“She trusted you!” Dr. Lawson’s voice cracked. “We trusted you. You pushed and you pushed, and we trusted you so we went too far, ignored our own boundaries. And when Robin died, youtried to fix the problem by throwing money at me. As if that would heal a broken heart.”
Ms. Montague dropped her gaze. “I didn’t know what else to do,” she said quietly.
“You could have talked to me.”
“I tried! You were too angry!”
“Whatever.” Dr. Lawson turned away, then back. “All these years, and you haven’t learned a damned thing. You’re still pushing people, still trying to use your riches as a replacement for responsibility, or empathy, or whatever other emotion you find inconvenient. I’m leaving, and I’m taking these poor kids with me. You can stay here and rot for all I care.”
She shoved past Oscar, and the rest parted to let her through. Oscar cast a glance at Ms. Montague, uncertain if he should say anything. She’d always been so calm, so in control, but now she slumped in her chair, one hand on her silver-headed cane.
“I’m-I’m sorry,” he said, then went after Dr. Lawson.
Dr. Lawson stood with her hands on her hips, glaring at nothing. The sun was heading westward, flirting with the mountain peaks and sending warm yellow light across the tops of the trees. It caught the clocktower atop the asylum, now almost denuded of paint.
Which made no sense…but that wasn’t Oscar’s problem right now.
“So what do we do, boss?” Chris asked.
This was his only chance to set things right here, to do what he was certain his mamaw would have wanted…but maybe it was time to face the facts. He just wasn’t up to the task. With more time, perhaps, but after Ms. Montague’s actions, setting foot back inside the asylum would be wildly dangerous.
If it was just himself…but it wasn’t. “We leave,” he said, turning to face them. Chris looked relieved at the pronouncement, Tina uncertain, and Nigel…
“Where’s Nigel?” he asked.
Zeek looked around, as if Nigel might suddenly pop up. “Maybe he went into the command center to get some more meds?”
He wasn’t in there. He wasn’t in their other tent, either. Oscar tried to think back to the last time he’d actually seen his boyfriend. It had been in the old superintendent’s quarters, after they’d found the Van de Graaf generator. After that, all his attention had been on Dr. Lawson.
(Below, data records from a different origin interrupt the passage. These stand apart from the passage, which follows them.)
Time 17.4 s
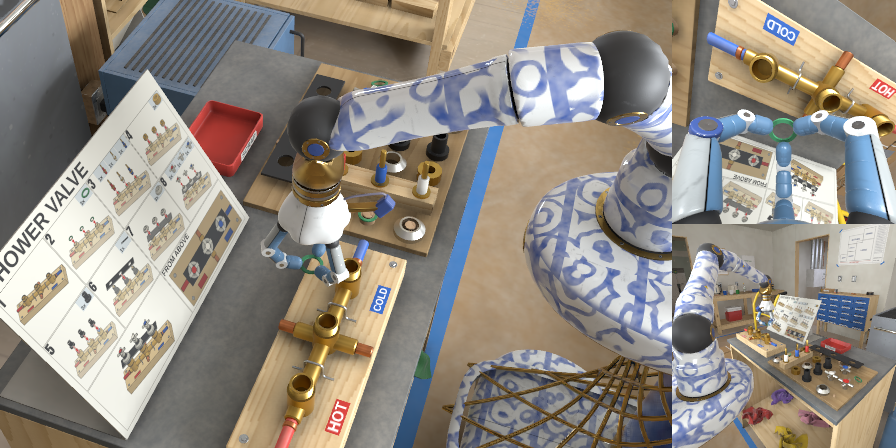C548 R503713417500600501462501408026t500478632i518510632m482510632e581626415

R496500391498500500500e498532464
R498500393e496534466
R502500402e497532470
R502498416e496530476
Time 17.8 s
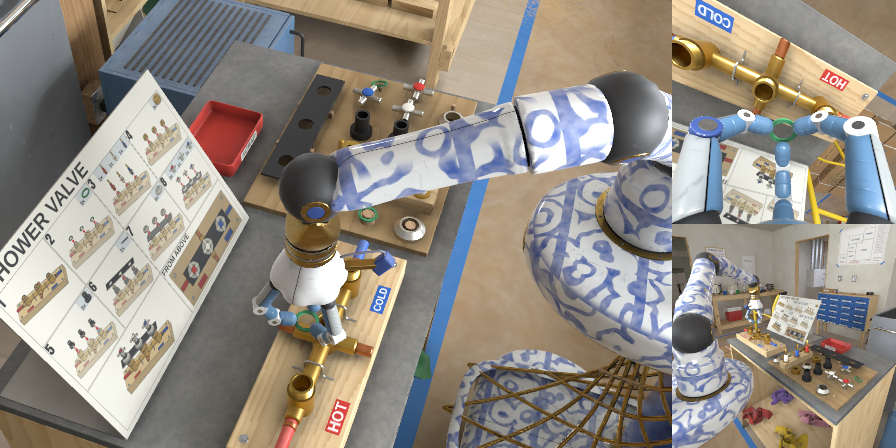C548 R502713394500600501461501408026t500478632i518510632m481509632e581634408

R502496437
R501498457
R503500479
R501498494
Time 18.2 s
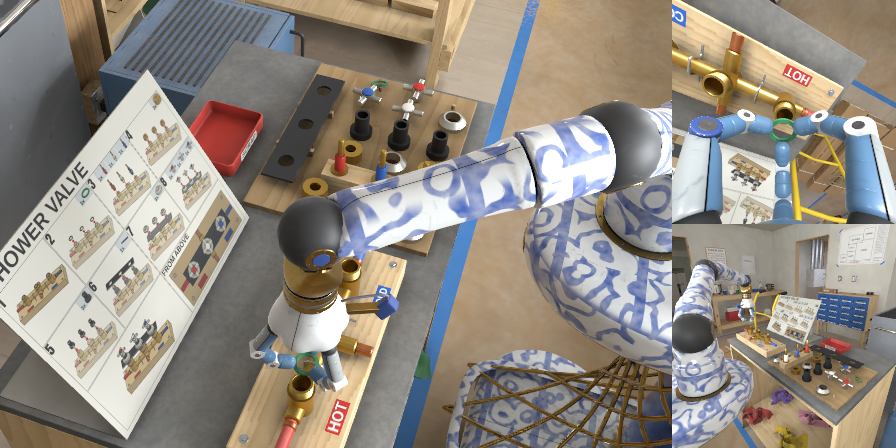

“When was the last time anyone remembers seeing Nigel?” Oscar asked urgently. “He came out of the asylum with the rest of us, right?”
Zeek took his cap off and scratched his head. “I thought he was behind us, but I don’t think I actually saw him come out?”
Dr. Lawson went pale. “He must still be inside.”
Oscar strode toward the asylum, and Chris and Zeek jogged after him. Damn it, why hadn’t he paid more attention? He knew Nigel was sick. What if he’d passed out?
What if the ghosts had found him alone and?—
“Nigel!” Oscar bellowed as he climbed the stairs and entered the asylum. “Nigel, can you hear me?”
“Doc!” Chris yelled. “Are you in here?”
Zeek pointed to the end of the hall. “What’s that?”
A yellowed folder lay near the elevator, documents spilled out of it. Oscar picked it up and read the label. “This is Dr. Wilkes’s file—the one Nigel was carrying. He must have dropped it.”
Dropped it right here, near the entrance…then never come out.
Panic clawed at his throat. “Nigel!”
“I’ll check upstairs, in case he lost it on the way up,” Zeek said, and ran to the staircase.
They shouldn’t split up—but Nigel was missing. “Let’s check the wards,” Oscar said to Chris. “Or maybe he went back to the storage area to look for more files.”
They yelled until their voices were hoarse, opened every closed door, but neither they nor Zeek found a trace. Oscar even went around the back of the building, searching for the elusive cellar doors or coal chute into the basement. All he found were piles of broken planks and chunks of concrete from what had been the old kitchen and cafeteria building, now long collapsed. The rubble washed up against the base of the main building like flotsam left behind by a tide, burying any doors or hatches beneath it.
Nigel hadn’t come this way. But he didn’t seem to be inside any of the floors they could access, either.